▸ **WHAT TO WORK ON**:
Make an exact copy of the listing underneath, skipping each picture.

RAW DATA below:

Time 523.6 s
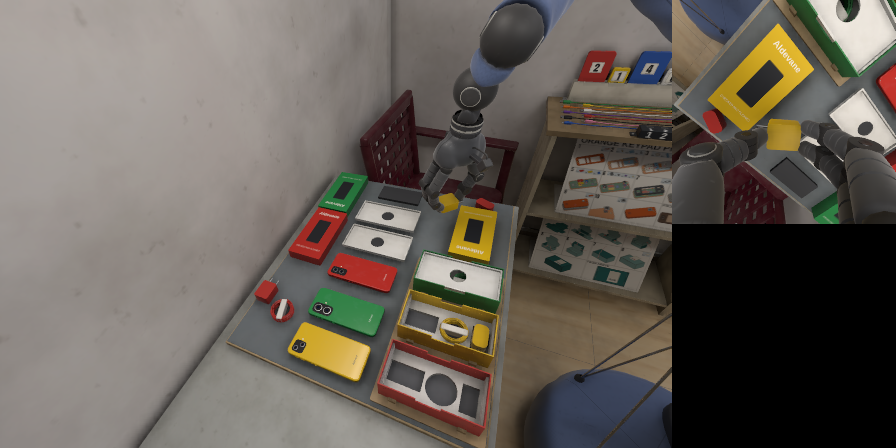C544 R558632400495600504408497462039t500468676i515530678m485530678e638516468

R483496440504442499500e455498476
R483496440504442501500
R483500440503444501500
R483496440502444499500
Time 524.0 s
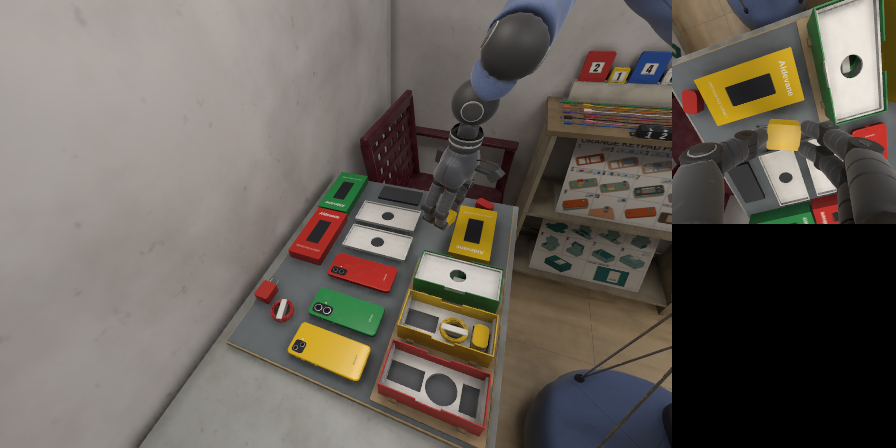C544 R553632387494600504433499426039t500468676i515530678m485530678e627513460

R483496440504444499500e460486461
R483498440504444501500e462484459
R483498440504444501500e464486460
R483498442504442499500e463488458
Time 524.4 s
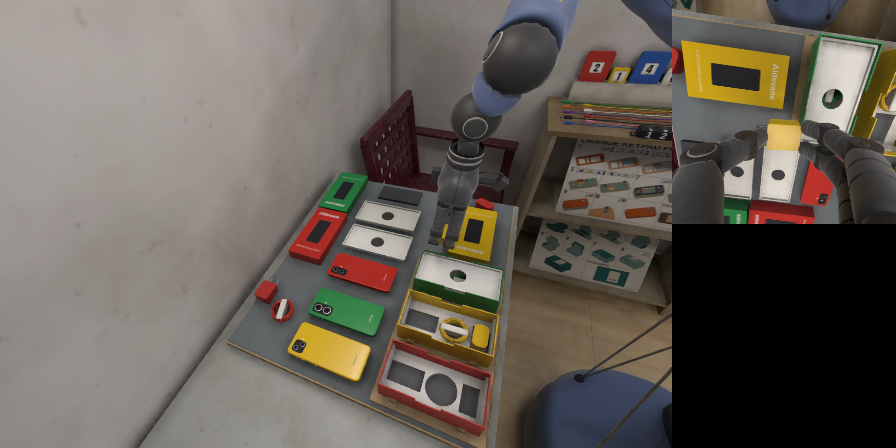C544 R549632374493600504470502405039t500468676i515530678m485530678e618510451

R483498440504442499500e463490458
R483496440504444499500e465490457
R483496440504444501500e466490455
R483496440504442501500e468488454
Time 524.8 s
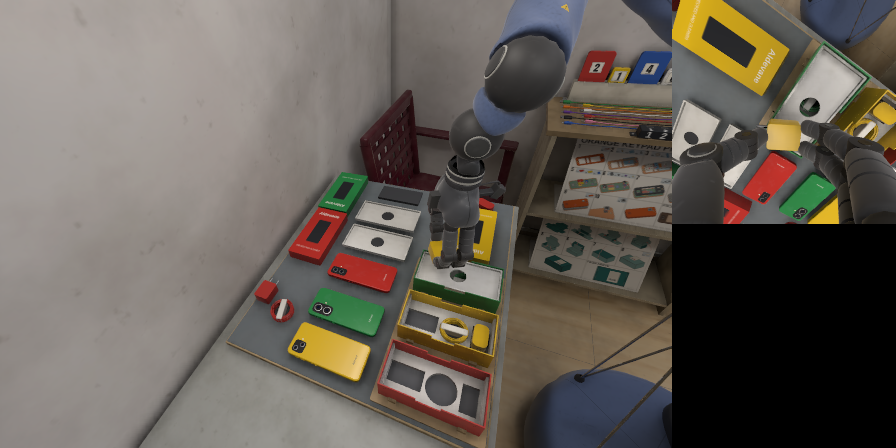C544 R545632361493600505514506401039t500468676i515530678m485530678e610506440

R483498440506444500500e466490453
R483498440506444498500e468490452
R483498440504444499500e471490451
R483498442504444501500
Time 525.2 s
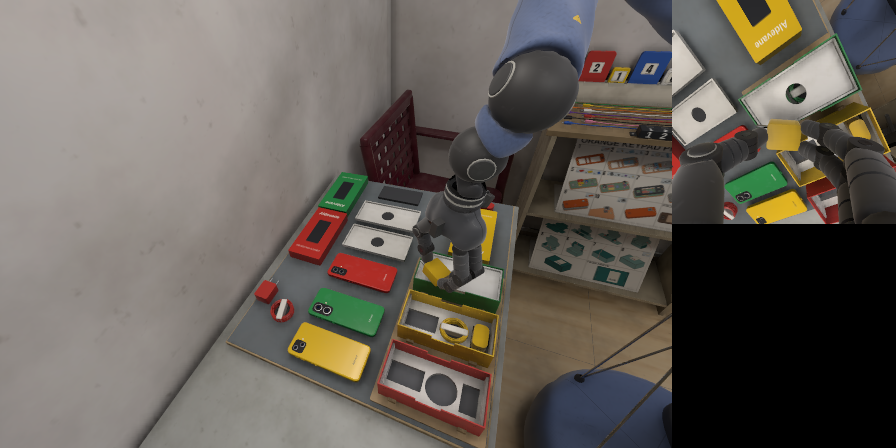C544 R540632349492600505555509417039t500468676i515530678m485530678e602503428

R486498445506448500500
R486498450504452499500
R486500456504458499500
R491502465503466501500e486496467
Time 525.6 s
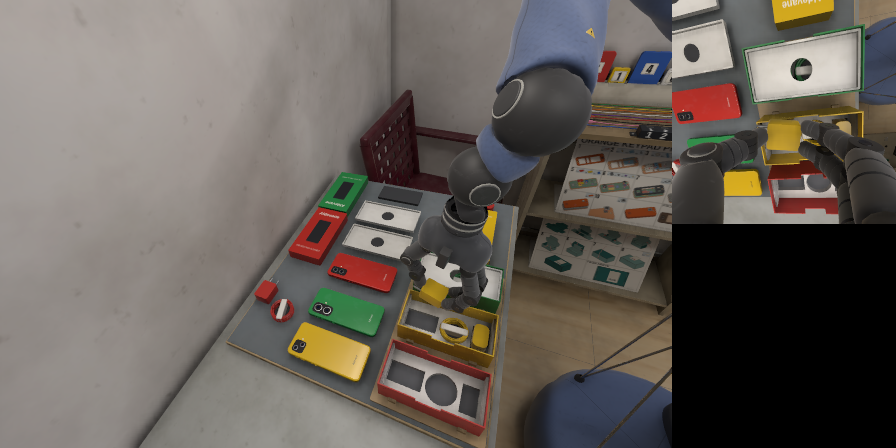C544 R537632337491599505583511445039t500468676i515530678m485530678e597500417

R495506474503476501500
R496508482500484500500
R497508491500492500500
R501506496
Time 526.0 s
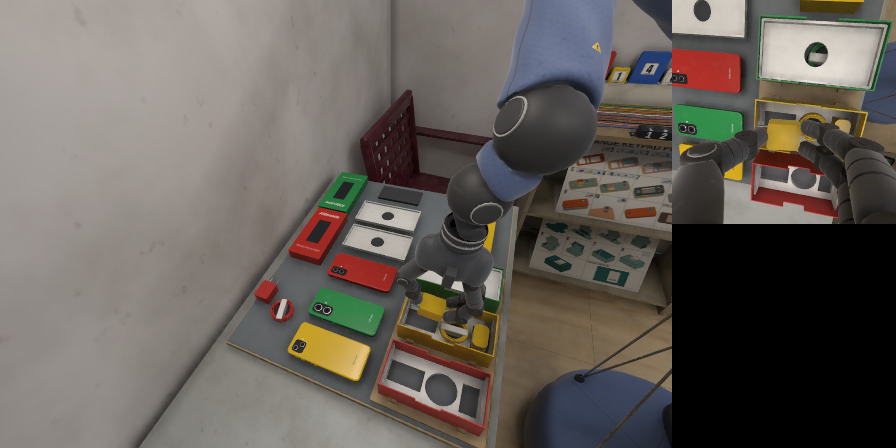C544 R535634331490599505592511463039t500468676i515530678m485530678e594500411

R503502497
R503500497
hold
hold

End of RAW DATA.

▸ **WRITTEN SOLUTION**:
Time 523.6 s
C544 R558632400495600504408497462039t500468676i515530678m485530678e638516468

R483496440504442499500e455498476
R483496440504442501500
R483500440503444501500
R483496440502444499500
Time 524.0 s
C544 R553632387494600504433499426039t500468676i515530678m485530678e627513460

R483496440504444499500e460486461
R483498440504444501500e462484459
R483498440504444501500e464486460
R483498442504442499500e463488458
Time 524.4 s
C544 R549632374493600504470502405039t500468676i515530678m485530678e618510451

R483498440504442499500e463490458
R483496440504444499500e465490457
R483496440504444501500e466490455
R483496440504442501500e468488454
Time 524.8 s
C544 R545632361493600505514506401039t500468676i515530678m485530678e610506440

R483498440506444500500e466490453
R483498440506444498500e468490452
R483498440504444499500e471490451
R483498442504444501500
Time 525.2 s
C544 R540632349492600505555509417039t500468676i515530678m485530678e602503428

R486498445506448500500
R486498450504452499500
R486500456504458499500
R491502465503466501500e486496467
Time 525.6 s
C544 R537632337491599505583511445039t500468676i515530678m485530678e597500417

R495506474503476501500
R496508482500484500500
R497508491500492500500
R501506496
Time 526.0 s
C544 R535634331490599505592511463039t500468676i515530678m485530678e594500411

R503502497
R503500497
hold
hold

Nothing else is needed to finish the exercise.